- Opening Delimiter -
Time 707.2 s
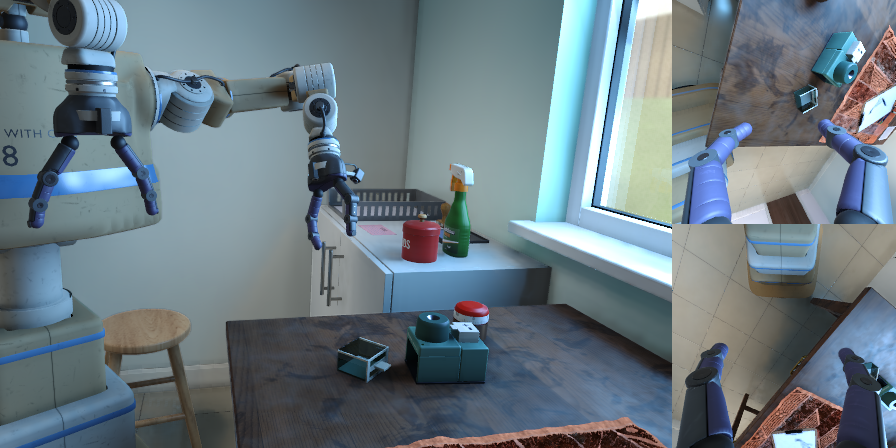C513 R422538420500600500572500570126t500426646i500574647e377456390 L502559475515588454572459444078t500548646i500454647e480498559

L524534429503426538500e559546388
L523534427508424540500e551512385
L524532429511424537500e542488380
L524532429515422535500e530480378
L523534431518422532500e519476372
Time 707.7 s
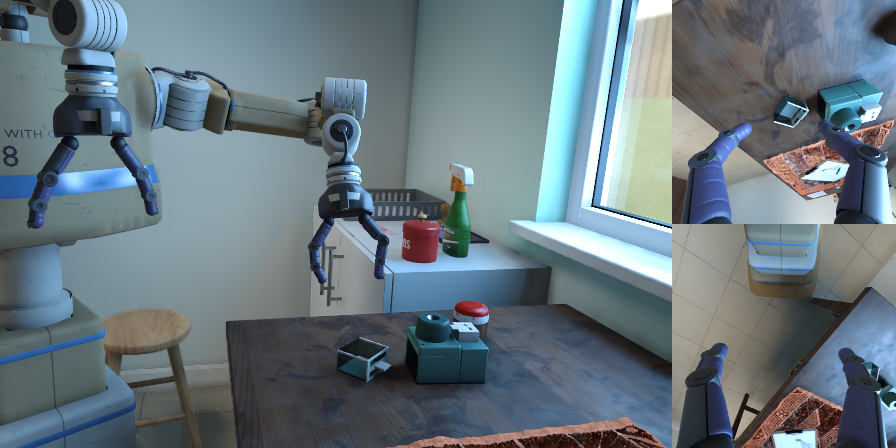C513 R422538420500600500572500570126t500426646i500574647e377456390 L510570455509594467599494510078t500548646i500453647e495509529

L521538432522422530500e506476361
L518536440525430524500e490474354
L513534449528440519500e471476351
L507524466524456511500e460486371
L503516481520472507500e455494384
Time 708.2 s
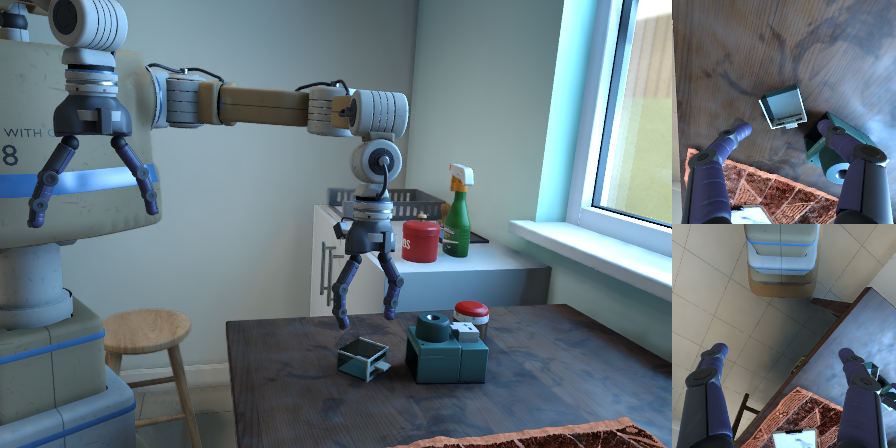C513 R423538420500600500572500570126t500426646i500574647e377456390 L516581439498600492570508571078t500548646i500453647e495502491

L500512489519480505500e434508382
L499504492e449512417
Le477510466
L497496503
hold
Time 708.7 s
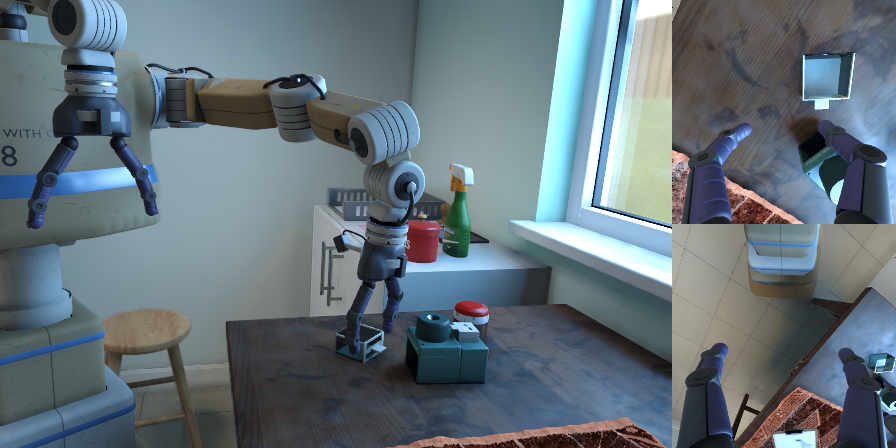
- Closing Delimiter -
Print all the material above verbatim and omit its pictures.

Time 707.2 s
C513 R422538420500600500572500570126t500426646i500574647e377456390 L502559475515588454572459444078t500548646i500454647e480498559

L524534429503426538500e559546388
L523534427508424540500e551512385
L524532429511424537500e542488380
L524532429515422535500e530480378
L523534431518422532500e519476372
Time 707.7 s
C513 R422538420500600500572500570126t500426646i500574647e377456390 L510570455509594467599494510078t500548646i500453647e495509529

L521538432522422530500e506476361
L518536440525430524500e490474354
L513534449528440519500e471476351
L507524466524456511500e460486371
L503516481520472507500e455494384
Time 708.2 s
C513 R423538420500600500572500570126t500426646i500574647e377456390 L516581439498600492570508571078t500548646i500453647e495502491

L500512489519480505500e434508382
L499504492e449512417
Le477510466
L497496503
hold
Time 708.7 s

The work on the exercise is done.